Please don’t waste your money on this nonsense. If you want to lose weight then the solution is actually very simple. It’s not always easy to actually do, but we all know what it is. Eat less rubbish and take more exercise. That’s always been the way people lose weight and peddlers of miracle cures haven’t come up with anything better yet.

A bit of good news.

The authorities are catching up with Consumer Watchdog and The Voice! The Director of Intelligence and Security has issued a warning to all of us about “the existence of unscrupulous individuals and companies, operated by both Batswana and foreigners, which are currently preying upon unsuspecting citizens with false promises of obtaining employment, study and/or travel opportunities outside of Botswana”.

I think he means the crooks we exposed who call themselves Transition Abroad and who a few months ago were calling themselves “ITA Work and Travel”. The ones who get you to pay them vast amounts of cash for the fake chance of a highly paid job abroad. The ones who lie, fake visas and steal money.

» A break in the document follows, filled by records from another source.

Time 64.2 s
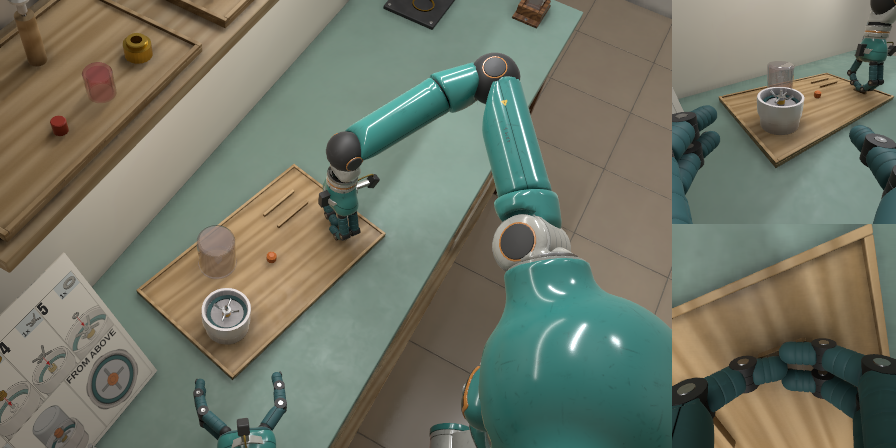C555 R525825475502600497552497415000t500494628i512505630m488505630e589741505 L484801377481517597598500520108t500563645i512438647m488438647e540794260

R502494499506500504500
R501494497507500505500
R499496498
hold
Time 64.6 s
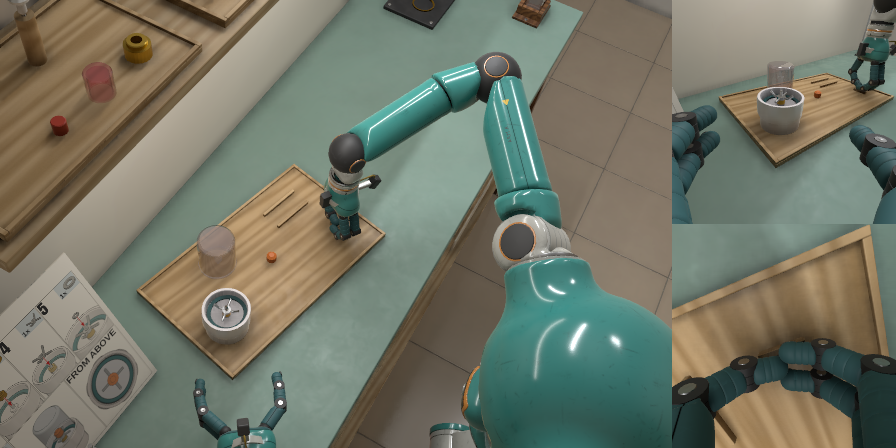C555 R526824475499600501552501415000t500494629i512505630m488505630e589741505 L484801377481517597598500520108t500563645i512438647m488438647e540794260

It goes on to say that “the Office of the Minister for Defence, Justice and Security advises the public to exercise caution in dealing with situations that promise overseas opportunities.”

Finally it encourages “the public to come forward and check the bona fide of such offers with the Directorate of Intelligence and Security, through their toll free telephone number 0-800-600-761.”

Good for them. It’s good to hear that the authorities are taking some action and taking the fight back to the crooks.

As always you can also contact us for advice on this or any other suspicious subject.

Worthless ebooks - Updated

We were contacted by a consumer who received an unsolicited email:
From: Charles
Dear Friend,
I'm going to offer you an *incredible* deal. You can buy all 28 of the ebooks below for only $ 19.95 (Pula 140)! That's right, that's only *USD 7 cents( Pula 5) per ebook! *You'll get over *180 chapters*
Each and every ebook contains 28 *amazing* tips, strategies and secrets.
*"Download All 28 eBooks *
*Immediately After Ordering!"*
*The best part is that you can buy them online with ANY CREDIT card or ANY DEBIT card featuring the VISA ELECTRON logo
*To order by credit card or debite card online *over a secure server
We've seen some of the ebooks on offer. They're also available elsewhere entirely free (legitimately or not I don't know) but more importantly they're not worth a thebe, cent or penny. All they offer is advice such as:
Offer easy navigation. People will leave quicker if they have a hard time finding what they're looking for.
Wow. Don't waste your money.



I emailed Charles and asked him about these ebooks and he responded very politely suggesting that anyone he emailed can unsubscribe from his mailing list whenever they want to.

A little later one of the consumers who had received the initial invitation got a follow-up from Charles withdrawing the offer of the ebooks and offering anyone who had purchased them a complete refund! Result!